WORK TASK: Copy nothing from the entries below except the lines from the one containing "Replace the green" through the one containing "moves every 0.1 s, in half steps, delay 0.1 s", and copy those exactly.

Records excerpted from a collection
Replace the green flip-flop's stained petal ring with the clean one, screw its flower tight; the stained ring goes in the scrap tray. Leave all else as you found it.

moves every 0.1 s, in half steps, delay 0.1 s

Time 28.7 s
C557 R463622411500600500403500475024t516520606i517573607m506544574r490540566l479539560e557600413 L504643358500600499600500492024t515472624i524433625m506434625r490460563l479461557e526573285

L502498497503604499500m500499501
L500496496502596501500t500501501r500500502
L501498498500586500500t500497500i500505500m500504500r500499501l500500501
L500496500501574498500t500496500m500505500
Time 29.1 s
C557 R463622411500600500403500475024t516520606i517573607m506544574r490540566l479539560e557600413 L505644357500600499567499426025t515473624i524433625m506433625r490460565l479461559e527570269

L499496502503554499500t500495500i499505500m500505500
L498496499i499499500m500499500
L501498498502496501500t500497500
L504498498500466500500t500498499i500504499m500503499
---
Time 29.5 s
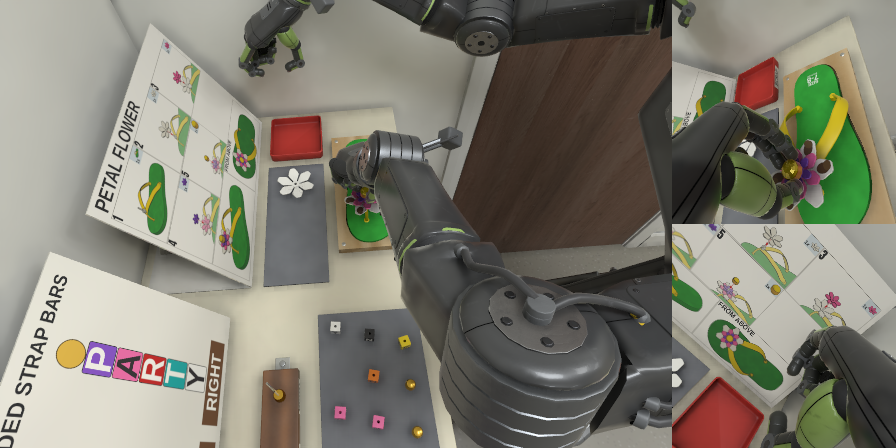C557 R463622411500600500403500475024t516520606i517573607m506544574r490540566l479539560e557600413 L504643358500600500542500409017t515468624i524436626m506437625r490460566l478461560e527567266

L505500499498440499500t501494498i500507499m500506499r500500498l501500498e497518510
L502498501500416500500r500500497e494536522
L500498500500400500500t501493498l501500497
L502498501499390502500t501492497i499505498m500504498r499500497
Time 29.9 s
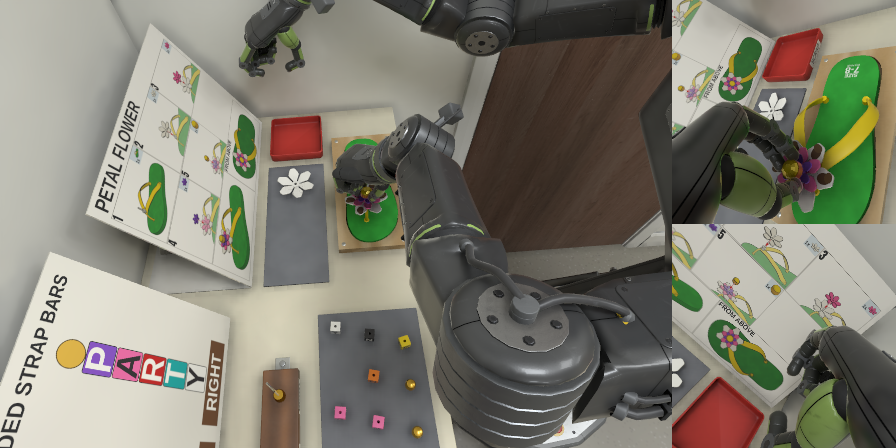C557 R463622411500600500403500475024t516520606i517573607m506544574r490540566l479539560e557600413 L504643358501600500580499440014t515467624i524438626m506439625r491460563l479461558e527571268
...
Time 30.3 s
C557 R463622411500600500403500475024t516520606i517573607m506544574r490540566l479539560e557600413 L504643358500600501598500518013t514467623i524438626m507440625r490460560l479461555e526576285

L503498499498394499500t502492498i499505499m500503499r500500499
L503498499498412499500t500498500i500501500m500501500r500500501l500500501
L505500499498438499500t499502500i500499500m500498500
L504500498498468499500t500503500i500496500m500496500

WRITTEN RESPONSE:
Replace the green flip-flop's stained petal ring with the clean one, screw its flower tight; the stained ring goes in the scrap tray. Leave all else as you found it.

moves every 0.1 s, in half steps, delay 0.1 s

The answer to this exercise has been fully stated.